Il y a tout d’abord, ce voyage cauchemardesque et brutal, à bord de la Bestia. Le train mythique, en fait un suite de convois auxquels il faut s’accrocher à tout prix, quand on cherche à s’aiguiller d’Amérique centrale vers les États-Unis via le Mexique sans louper une correspondance. Au fil de ces pages terribles, on se dit même que brûler le dur comme un hobo avec Jack London ressemble à un transit en pullman quand on découvre avec saisissement ce qu’endurent ces candidats à l’exil, agrippés aux toits des wagons. Ceux qui ont composté leur ticket à bord de la Bête, deviennent la proie des gangs, des rançonneurs et des passeurs de tout acabit qui se paient en espèces, en nature et en vies. La densité de ces pages se leste d’une tonalité véritablement journalistique. C’est un «Runaway Train» revu par Rolling Stones, le groupe ou le magazine, c’est as you want, tellement ça déboule avec fracas, rythme, puissance et précision.

Il en découle aussi un tableau saisissant de l’univers carcéral nord-américain. Un système dans lequel le migrant capturé, adulte ou mineur, devient une marchandise à conserver car elle entretien tout un système lubrifié au dollar et contribue au profit des actionnaires qui ont tiré bénéfice des privatisations ultralibérales.

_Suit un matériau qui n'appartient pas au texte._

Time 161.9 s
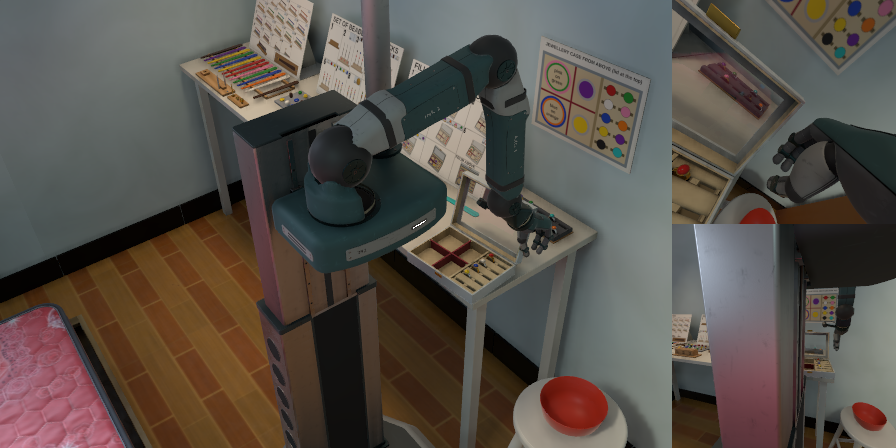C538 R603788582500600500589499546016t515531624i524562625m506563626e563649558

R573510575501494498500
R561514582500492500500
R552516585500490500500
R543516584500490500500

Un autre prodige du livre, c’est d’insérer, avec maestria, dans la fiction des épisodes d’actualité qui ont suscité l’émotion et l’incompréhension.
On se souvient ainsi du meurtre d’une quarantaine étudiants mexicains que l’on a englobé sous le terme générique des «enlèvements d’Iguala». Il en va de même avec la vague de massacres qui, en raison de la guerre des cartels, a transformé Acapulco d’ex-base arrière du tout Hollywood époque John Wayne en charnier à ciel ouvert.

N’oublions pas le traitement magnifique de l’élection de Donald Trump, de son mur, de ses mœurs et de son clan. L’agent orange, le défoliant anti démocrate, s’appelle ici Dennison et toute ressemblance ne saurait relever seulement de la pure coïncidence.

Enfin, le témoignage final d’Art Keller devant une commission d’enquête du Sénat n’est pas qu’une synthèse globale de cette trilogie palpitante. C’est aussi la réflexion passionnée et amère d’un auteur qui, tout en utilisant les codes du thriller et du roman noir, donne à réfléchir sur la société.

La Frontière n’est pas seulement entre le Mexique et les États-Unis, elle passe aussi entre la répression et la prévention, chemine entre la politique et la corruption, serpente entre la drogue et les affaires…

«La Frontière», par Don Winslow, 842 pages, Éditions Harper Collins.

Une phrase:  «Une frontière est une chose qui nous sépare, mais qui nous réunit également ; il ne peut y avoir de véritable mur, de même qu’à l’intérieur de l’âme humaine aucun mur ne sépare les meilleurs penchants des pires.»

Philippe Villard

Jongleur de mots et débusqueur de sens, le journalisme et le goût des littératures ont dicté le chemin d’un parcours professionnel marqué du sceau des rencontres humaines et d’une curiosité insatiable pour l’autre, pour celui dont on doit apprendre.